Learn to use composites
Make mold and structure.
Composite building consists of a fiber and a matrix(epoxy and resin). We will be using
natural fiber(burlap) and a bio based resin(SuperSap 100). These are more environmentally friendly and safer
than alternatives(like fiberglass or carbon fiber) which may be stronger.
Cut the fabric sheets to precisely fit the molds. In order to create smooth pieces, we want to avoid bunching of fabric
that occurs at joints and corners. Darts are small cuts that allow you to adjust the fabric after placing it.
choosing a technique:
Wet Lay up-Coat the fiber with resin then lay it in to place.

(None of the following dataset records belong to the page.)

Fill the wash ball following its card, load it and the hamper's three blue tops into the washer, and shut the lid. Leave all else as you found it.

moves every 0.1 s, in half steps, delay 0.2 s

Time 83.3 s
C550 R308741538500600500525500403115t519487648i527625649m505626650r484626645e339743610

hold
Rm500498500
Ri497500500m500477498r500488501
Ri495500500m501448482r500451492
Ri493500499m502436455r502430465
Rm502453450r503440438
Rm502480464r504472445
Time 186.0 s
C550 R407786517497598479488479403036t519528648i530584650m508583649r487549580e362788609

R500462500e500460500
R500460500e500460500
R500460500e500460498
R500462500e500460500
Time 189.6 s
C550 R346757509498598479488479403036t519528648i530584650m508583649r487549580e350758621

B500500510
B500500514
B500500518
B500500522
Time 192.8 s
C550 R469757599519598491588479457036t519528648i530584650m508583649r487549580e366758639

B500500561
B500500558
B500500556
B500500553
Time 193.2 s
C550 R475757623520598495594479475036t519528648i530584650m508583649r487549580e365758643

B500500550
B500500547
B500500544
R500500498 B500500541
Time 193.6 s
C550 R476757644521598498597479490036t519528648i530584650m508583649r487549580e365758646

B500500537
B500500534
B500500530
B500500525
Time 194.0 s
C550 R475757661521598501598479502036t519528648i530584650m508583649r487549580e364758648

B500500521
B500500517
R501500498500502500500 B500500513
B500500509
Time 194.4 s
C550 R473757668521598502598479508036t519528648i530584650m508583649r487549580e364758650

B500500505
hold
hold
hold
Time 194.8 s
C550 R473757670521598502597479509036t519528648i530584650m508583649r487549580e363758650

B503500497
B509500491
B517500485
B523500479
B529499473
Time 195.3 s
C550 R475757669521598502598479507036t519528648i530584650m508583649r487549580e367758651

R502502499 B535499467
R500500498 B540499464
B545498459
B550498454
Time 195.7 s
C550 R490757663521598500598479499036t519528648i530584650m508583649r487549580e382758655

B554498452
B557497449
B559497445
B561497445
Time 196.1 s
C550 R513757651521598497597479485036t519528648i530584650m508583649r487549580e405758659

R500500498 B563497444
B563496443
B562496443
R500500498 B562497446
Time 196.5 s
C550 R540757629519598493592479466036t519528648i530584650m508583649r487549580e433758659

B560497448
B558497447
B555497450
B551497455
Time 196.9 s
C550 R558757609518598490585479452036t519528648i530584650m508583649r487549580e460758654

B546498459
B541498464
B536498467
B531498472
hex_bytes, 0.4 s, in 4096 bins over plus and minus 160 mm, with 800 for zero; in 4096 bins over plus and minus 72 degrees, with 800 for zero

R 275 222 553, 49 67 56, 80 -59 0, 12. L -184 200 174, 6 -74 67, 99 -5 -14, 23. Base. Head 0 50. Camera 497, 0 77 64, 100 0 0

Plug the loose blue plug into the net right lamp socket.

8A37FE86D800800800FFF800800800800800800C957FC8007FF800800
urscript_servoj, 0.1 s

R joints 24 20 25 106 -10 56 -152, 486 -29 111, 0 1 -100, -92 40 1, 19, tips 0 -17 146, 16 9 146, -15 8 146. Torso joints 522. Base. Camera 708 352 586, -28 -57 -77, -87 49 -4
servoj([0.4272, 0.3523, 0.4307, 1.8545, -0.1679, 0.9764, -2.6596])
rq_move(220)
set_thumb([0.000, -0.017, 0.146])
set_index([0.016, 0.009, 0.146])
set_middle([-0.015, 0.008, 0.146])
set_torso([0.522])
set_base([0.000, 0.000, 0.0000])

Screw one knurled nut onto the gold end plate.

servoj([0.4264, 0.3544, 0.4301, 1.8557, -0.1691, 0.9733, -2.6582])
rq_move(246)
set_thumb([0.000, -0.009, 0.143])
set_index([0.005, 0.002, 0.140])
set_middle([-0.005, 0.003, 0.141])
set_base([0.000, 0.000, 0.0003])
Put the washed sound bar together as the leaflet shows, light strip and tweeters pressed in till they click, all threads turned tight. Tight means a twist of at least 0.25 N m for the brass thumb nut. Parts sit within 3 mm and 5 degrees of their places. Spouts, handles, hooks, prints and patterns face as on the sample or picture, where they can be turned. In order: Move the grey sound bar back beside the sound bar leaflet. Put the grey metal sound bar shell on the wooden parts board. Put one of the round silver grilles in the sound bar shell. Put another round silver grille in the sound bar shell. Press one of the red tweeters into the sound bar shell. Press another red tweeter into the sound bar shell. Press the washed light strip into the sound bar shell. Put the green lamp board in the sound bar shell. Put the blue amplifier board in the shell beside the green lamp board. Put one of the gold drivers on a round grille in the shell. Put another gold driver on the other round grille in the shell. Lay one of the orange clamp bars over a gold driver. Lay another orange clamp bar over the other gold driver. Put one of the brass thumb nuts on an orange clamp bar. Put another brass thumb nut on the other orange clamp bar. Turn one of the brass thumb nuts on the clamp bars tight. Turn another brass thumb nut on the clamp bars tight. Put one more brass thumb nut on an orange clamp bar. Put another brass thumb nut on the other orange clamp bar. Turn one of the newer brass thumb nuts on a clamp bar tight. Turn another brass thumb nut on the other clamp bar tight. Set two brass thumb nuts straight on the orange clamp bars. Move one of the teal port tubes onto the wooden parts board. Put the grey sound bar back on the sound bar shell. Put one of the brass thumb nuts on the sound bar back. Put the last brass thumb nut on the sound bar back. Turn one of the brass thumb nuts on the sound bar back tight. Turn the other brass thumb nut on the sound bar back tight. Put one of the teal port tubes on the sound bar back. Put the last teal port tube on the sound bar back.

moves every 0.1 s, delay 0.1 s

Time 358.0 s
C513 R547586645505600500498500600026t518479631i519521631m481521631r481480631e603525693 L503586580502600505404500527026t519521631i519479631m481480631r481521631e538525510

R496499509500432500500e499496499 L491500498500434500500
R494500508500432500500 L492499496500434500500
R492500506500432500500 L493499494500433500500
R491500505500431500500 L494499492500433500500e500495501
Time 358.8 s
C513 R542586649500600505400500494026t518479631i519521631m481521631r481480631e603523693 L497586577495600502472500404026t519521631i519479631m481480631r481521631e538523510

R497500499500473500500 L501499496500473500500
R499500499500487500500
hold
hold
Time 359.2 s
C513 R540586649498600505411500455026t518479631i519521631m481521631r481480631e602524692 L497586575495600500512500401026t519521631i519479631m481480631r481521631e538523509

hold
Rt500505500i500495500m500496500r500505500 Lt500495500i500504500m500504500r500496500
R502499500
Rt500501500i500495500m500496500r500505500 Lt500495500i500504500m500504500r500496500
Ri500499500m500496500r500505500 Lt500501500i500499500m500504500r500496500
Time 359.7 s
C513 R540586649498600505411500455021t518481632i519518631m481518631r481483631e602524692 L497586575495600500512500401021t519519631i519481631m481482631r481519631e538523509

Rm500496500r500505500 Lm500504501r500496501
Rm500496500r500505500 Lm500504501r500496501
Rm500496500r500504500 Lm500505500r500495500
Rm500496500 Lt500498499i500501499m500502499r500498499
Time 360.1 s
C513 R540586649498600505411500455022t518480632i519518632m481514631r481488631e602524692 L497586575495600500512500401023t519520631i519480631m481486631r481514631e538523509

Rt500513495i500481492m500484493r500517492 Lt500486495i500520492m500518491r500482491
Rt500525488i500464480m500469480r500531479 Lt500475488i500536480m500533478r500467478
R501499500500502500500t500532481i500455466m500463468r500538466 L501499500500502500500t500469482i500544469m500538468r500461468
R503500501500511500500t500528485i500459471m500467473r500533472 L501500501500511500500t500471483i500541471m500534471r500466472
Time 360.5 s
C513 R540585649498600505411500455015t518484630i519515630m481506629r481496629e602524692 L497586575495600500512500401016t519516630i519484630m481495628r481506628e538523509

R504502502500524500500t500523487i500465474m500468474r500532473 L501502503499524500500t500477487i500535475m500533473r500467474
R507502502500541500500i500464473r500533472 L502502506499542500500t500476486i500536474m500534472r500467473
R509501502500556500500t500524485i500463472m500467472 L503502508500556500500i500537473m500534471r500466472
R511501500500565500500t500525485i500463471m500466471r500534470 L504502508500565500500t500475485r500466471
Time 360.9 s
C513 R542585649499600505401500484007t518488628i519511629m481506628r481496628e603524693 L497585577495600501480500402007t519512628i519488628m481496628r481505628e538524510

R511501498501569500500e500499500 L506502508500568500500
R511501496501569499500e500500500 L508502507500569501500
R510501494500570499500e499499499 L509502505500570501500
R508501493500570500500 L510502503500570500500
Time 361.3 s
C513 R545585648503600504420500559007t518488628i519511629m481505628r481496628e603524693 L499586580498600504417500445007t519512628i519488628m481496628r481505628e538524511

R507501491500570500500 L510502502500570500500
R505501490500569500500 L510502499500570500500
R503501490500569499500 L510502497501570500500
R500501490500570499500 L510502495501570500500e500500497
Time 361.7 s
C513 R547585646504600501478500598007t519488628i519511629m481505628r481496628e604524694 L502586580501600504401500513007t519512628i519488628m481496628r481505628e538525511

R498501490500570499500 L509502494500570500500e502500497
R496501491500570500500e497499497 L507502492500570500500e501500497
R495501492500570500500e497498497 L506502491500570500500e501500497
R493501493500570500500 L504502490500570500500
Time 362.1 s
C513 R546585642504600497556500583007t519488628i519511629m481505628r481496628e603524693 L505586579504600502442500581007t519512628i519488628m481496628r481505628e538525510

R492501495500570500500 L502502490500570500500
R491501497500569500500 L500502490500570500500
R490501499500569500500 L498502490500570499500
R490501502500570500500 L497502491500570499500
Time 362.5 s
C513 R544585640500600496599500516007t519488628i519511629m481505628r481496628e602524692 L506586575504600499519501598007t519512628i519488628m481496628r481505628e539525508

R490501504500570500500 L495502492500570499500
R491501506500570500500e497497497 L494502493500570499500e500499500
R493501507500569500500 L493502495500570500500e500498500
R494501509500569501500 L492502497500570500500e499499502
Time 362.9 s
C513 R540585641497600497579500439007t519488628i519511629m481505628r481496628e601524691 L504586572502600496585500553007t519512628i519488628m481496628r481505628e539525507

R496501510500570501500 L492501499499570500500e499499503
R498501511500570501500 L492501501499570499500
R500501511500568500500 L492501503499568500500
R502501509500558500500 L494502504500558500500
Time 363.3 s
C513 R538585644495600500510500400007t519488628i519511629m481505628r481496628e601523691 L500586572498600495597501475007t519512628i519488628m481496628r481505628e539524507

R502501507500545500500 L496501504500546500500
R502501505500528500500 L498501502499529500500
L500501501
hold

Compression or Vacuum Bagging:
Compression-make two molds that sandwich the coated fiber. The pressure drives the excess resin through.
Vacuum Bagging-use atmospheric pressure to push on the mold and resin.
Making a coupon
A coupon is used to test the strength of a composite. I am going to make a small block that has 3 layers of resin and
I poured then pulled the resin across 3 small pieces of resin. I decided to use a wood mold in the shape of a guitar
as a fun mold. This exercise is to build a small test example that I can use to explan concept. The mold I already had and
was coated with foil and wax so that the resin did not stick to the pores of the wood.
For this practice run, I wanted to try vacuum bagging since I will be using a compression technique with two molds for my final
1.) Non-traditional "coupon" w/ 3 layers 2.) Same w/ 5 layers
With vacuum bagging you can see the process a lot better. For me, that is better for understanding what is going on.
The burlap is noticable unlike the fiberglass composites that I have worked with before which seems to fade in the resin.
I think the ability to see the burlap will make a great chair because the fiber is so visible.
Building a Mold
The mold is going to be two pieces of pink foamular with our composite sandwiched between the two. A pair of clamps
will be used to force the two molds together. This forces the resin to spread in the fiber. This pressure helps to create
a thiner piece which should be a larger percentage of fiber to resin, leading to a stronger strength to weight ratio.
The material for the mold is pink foamular(from hardware store).
I am going to use the small CNC mill for this.
Designing a mold
I am using Fusion 360 to design a mold. The mold is going to be a stool seat.
SuperSap 100 datasheet
To work with this material, the following safety equipment is needed:
gloves(butyl rubber gloves)
This technique is used to use the atmospheric pressure ot provide an even pressure against a surface, even when that surface
is curved. The materials you need are a breather material, perforated film, release fabric, and a vacuum bag.
The Composite Building Project
After practicing the technique and process, I settled on making a simple stool and bench for the model.
Model the piece
Create molds of the piece
Mill the molds
Prep the molds
Combine the resin and fiber
Place in mold. Arrange.
Compress the composite using clampls and molds
Cut off/ remove rough and uneven spots.
I chose to put a gel-coat on.
Final Surface coating.
Stress Test and build final product.
Here are the designs:
STL Links: STL of Top
STL of Bottom
The two images represent the two pieces of the mold. One looks like the actually desired piece.
The other image is the negative mold. It was constructed by subtracting the first piece from blank stock.
The designs were all done in Autodesk Fusion 360.
Here is the milled molds:
Here is prepping of the burlap layers:
Here is the mold just before being compressed. I like to use aluminum to back the molds. You do not want to clamp
directly to the molds. The pressure tends to deform the molds. The metal(or wood) distributes that
pressure better. The aluminum provides a smooth surface so that one resin runs out of the mold, it is easily cleaned
The piece was de-molded.
I sheared off the rough edges and even sanded away some of the resin.